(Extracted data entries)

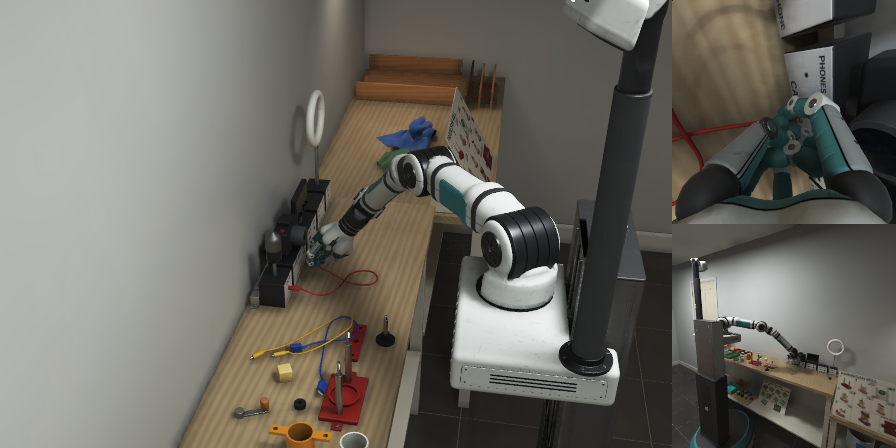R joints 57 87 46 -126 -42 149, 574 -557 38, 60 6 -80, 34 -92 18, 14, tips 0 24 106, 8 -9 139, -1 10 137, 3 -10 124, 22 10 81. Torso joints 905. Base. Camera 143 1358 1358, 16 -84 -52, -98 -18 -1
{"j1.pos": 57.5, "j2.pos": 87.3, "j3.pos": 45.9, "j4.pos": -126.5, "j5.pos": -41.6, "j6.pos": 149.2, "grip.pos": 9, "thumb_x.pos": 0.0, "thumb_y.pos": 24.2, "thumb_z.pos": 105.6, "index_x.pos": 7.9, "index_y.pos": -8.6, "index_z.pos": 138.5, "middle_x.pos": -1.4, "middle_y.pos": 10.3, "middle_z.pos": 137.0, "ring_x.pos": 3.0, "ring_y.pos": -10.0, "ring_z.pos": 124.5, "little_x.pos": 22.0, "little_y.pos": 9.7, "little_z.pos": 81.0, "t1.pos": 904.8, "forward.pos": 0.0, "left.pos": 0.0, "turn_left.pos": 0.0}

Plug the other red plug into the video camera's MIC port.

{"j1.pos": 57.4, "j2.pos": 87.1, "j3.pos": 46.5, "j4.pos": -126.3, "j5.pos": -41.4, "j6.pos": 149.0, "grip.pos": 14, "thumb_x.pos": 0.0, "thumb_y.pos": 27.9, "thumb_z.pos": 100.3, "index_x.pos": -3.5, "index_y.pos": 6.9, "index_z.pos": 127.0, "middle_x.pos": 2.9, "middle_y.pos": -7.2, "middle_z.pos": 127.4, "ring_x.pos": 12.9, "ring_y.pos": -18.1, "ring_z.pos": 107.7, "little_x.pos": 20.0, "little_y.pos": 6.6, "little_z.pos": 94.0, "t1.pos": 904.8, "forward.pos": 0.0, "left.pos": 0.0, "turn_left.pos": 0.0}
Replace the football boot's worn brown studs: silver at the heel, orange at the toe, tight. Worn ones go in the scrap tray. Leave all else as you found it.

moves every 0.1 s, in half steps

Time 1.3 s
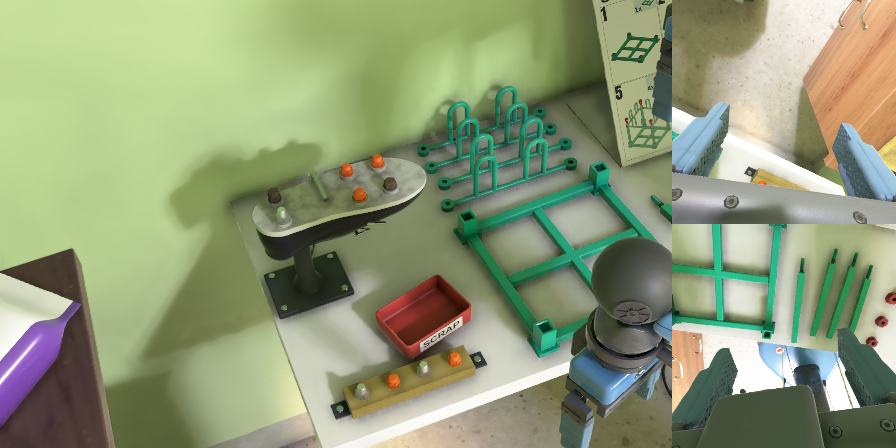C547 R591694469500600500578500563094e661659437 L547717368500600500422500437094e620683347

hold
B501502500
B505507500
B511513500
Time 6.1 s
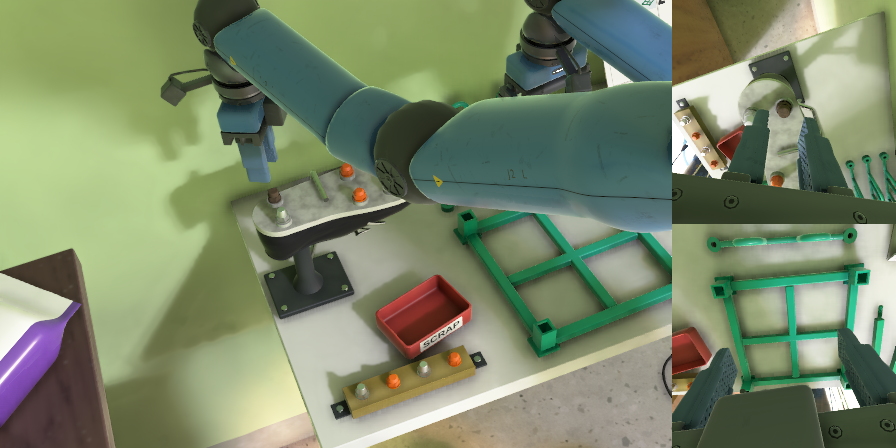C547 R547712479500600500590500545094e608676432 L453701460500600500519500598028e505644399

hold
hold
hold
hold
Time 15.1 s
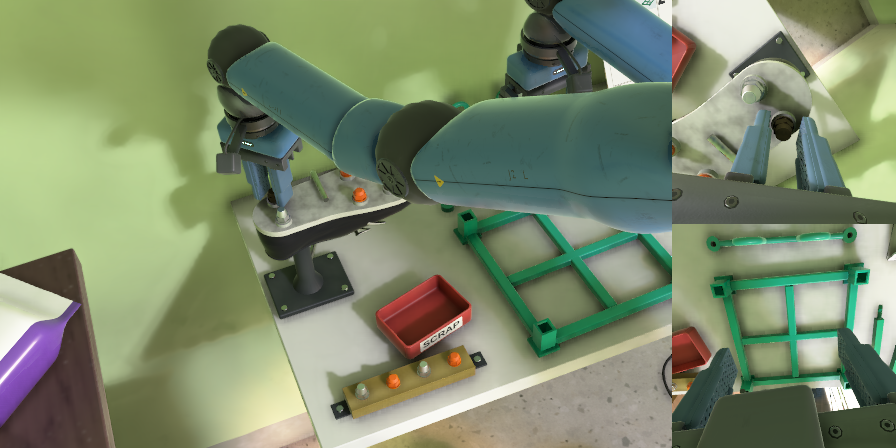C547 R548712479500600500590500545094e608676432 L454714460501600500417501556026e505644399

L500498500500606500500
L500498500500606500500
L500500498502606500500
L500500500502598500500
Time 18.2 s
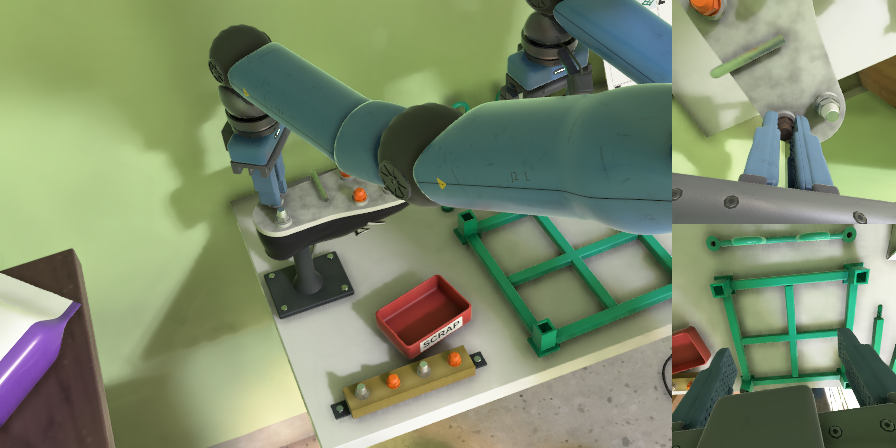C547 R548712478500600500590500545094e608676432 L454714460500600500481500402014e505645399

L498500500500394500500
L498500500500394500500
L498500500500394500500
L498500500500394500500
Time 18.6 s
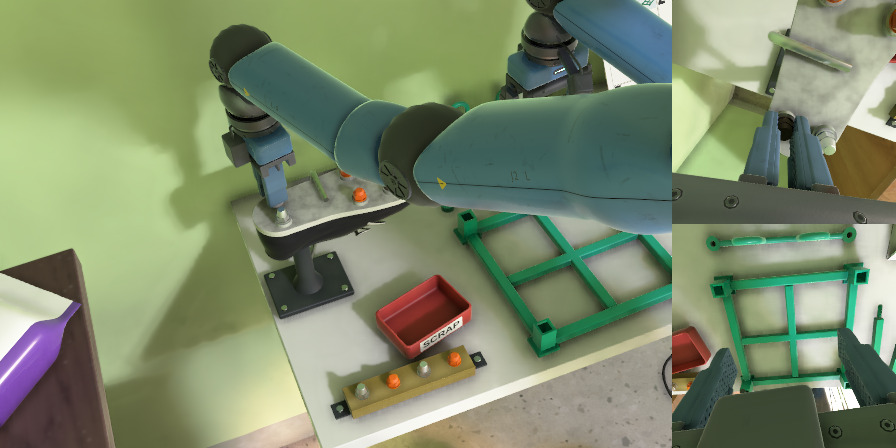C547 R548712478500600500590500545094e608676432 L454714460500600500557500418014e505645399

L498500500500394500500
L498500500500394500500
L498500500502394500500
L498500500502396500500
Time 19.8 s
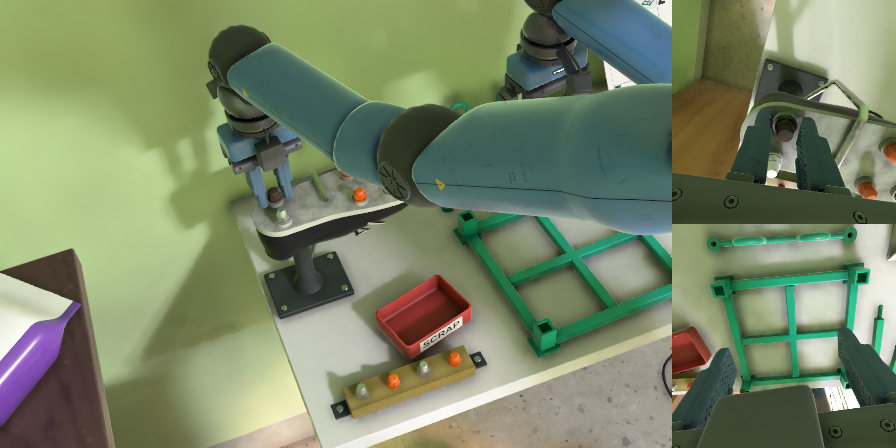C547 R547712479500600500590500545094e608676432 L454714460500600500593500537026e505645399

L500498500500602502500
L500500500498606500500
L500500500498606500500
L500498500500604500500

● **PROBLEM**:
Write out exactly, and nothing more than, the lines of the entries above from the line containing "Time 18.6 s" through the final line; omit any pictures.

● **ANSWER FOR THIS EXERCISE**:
Time 18.6 s
C547 R548712478500600500590500545094e608676432 L454714460500600500557500418014e505645399

L498500500500394500500
L498500500500394500500
L498500500502394500500
L498500500502396500500
Time 19.8 s
C547 R547712479500600500590500545094e608676432 L454714460500600500593500537026e505645399

L500498500500602502500
L500500500498606500500
L500500500498606500500
L500498500500604500500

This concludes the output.